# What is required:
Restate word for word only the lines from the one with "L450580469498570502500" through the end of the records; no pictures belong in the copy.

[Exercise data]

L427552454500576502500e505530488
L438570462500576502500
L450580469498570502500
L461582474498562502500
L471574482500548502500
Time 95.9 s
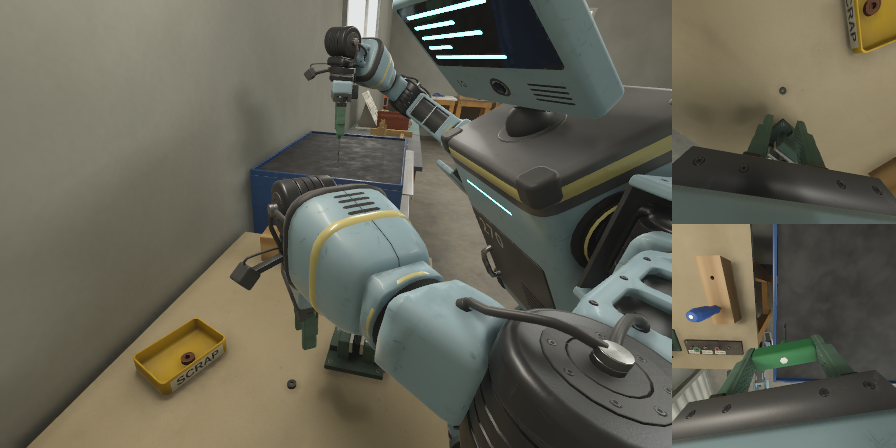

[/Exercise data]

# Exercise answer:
L450580469498570502500
L461582474498562502500
L471574482500548502500
Time 95.9 s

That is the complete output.